Training deep neural networks has become increasingly demanding, requiring large datasets and significant computational resources, especially as model complexity advances. Data distillation methods, which aim to improve data efficiency, have emerged as promising solutions to this challenge. In the field of single image super-resolution (SISR), the reliance on large training datasets highlights the importance of these techniques. Recently, a generative adversarial network (GAN) inversion-based data distillation framework for SR was proposed, showing potential for better data utilization. However, the current method depends heavily on pre-trained SR networks and class-specific information, limiting its generalizability and applicability. To address these issues, we introduce a new data distillation approach for image SR that does not need class labels or pre-trained SR models. In particular, we first extract high-gradient patches and categorize images based on CLIP features, then fine-tune a diffusion model on the selected patches to learn their distribution and synthesize distilled training images. Experimental results show that our method achieves state-of-the-art performance while using significantly less training data and requiring less computational time. Specifically, when we train a baseline Transformer model for SR with only 0.68% of the original dataset, the performance drop is just 0.3 dB. In this case, diffusion model fine-tuning takes 4 hours, and SR model training completes within 1 h, much shorter than the 11-hour training time with the full dataset.

查看原文本刊更多论文

无类别标签和预训练模型的超分辨率数据集蒸馏

训练深度神经网络的要求越来越高，需要大量的数据集和大量的计算资源，特别是随着模型复杂性的提高。旨在提高数据效率的数据蒸馏方法已经成为应对这一挑战的有希望的解决方案。在单幅图像超分辨率（SISR）领域，对大型训练数据集的依赖凸显了这些技术的重要性。最近，一种基于生成对抗网络（GAN）反转的SR数据蒸馏框架被提出，显示出更好的数据利用潜力。然而，目前的方法严重依赖于预训练的SR网络和特定类别的信息，限制了其泛化和适用性。为了解决这些问题，我们为图像SR引入了一种新的数据蒸馏方法，该方法不需要类标签或预训练的SR模型。其中，我们首先提取高梯度的小块，并基于CLIP特征对图像进行分类，然后在选择的小块上微调扩散模型，学习它们的分布并合成蒸馏的训练图像。实验结果表明，我们的方法在使用更少的训练数据和更少的计算时间的同时达到了最先进的性能。具体来说，当我们仅使用原始数据集的0.68%来训练SR的基线Transformer模型时，性能下降仅为0.3 dB。在这种情况下，扩散模型的微调时间为4小时，SR模型的训练时间为1小时，大大缩短了完整数据集11小时的训练时间。

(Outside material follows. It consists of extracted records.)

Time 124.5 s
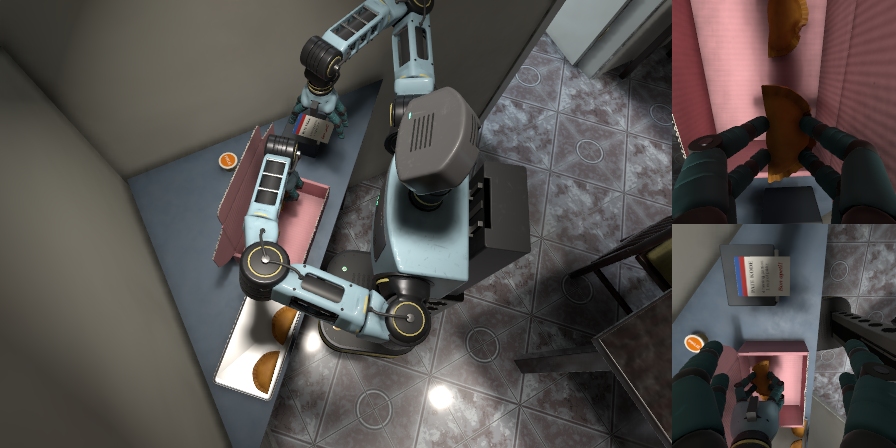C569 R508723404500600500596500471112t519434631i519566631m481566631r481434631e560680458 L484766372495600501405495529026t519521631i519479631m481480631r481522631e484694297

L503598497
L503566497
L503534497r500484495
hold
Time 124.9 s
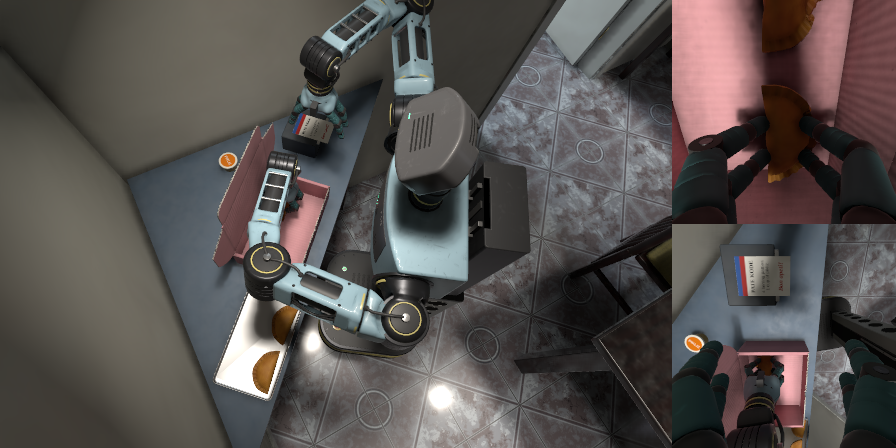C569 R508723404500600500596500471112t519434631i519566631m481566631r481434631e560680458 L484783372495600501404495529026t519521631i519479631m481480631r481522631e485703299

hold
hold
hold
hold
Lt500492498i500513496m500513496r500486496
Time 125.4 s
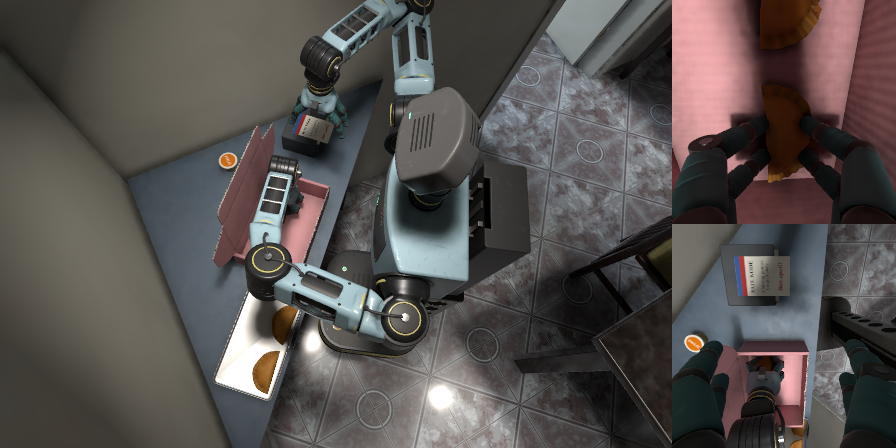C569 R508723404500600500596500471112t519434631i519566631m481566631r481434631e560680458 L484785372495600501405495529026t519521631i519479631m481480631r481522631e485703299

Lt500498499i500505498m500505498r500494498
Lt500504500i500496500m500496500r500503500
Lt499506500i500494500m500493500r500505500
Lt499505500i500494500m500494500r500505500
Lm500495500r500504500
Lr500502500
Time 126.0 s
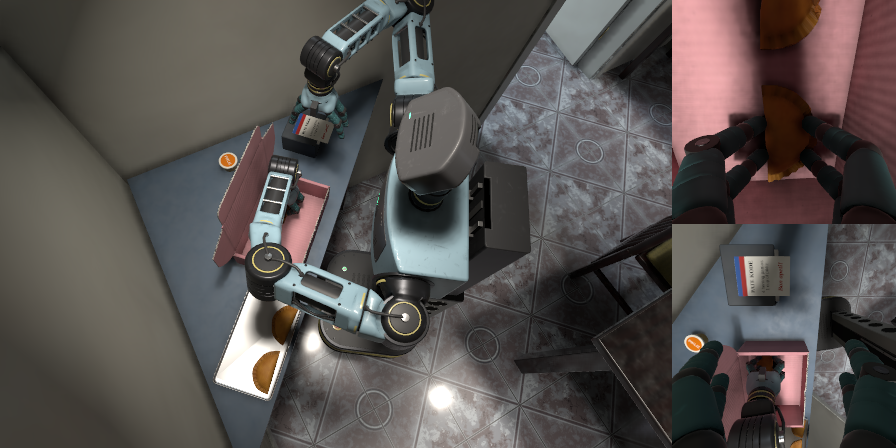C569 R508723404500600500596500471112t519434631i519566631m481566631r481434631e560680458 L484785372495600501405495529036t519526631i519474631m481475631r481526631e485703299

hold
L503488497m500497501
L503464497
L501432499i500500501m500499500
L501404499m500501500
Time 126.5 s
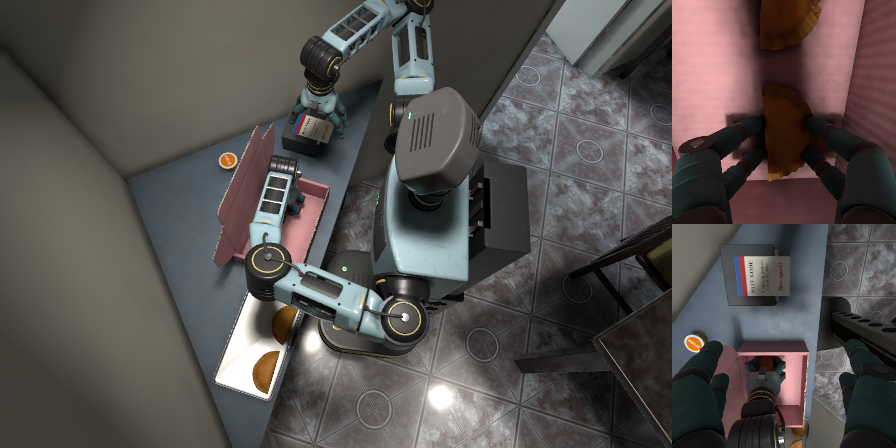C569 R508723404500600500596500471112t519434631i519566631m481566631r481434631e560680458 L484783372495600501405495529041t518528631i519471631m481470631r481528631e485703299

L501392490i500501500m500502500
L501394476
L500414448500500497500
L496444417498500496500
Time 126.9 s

本文章由计算机程序翻译，如有差异，请以英文原文为准。

求助全文

约1分钟内获得全文求助全文

来源期刊

IEEE Signal Processing Letters 工程技术-工程：电子与电气

CiteScore

7.40

自引率

12.80%

发文量

339

审稿时长

2.8 months

期刊介绍： The IEEE Signal Processing Letters is a monthly, archival publication designed to provide rapid dissemination of original, cutting-edge ideas and timely, significant contributions in signal, image, speech, language and audio processing. Papers published in the Letters can be presented within one year of their appearance in signal processing conferences such as ICASSP, GlobalSIP and ICIP, and also in several workshop organized by the Signal Processing Society.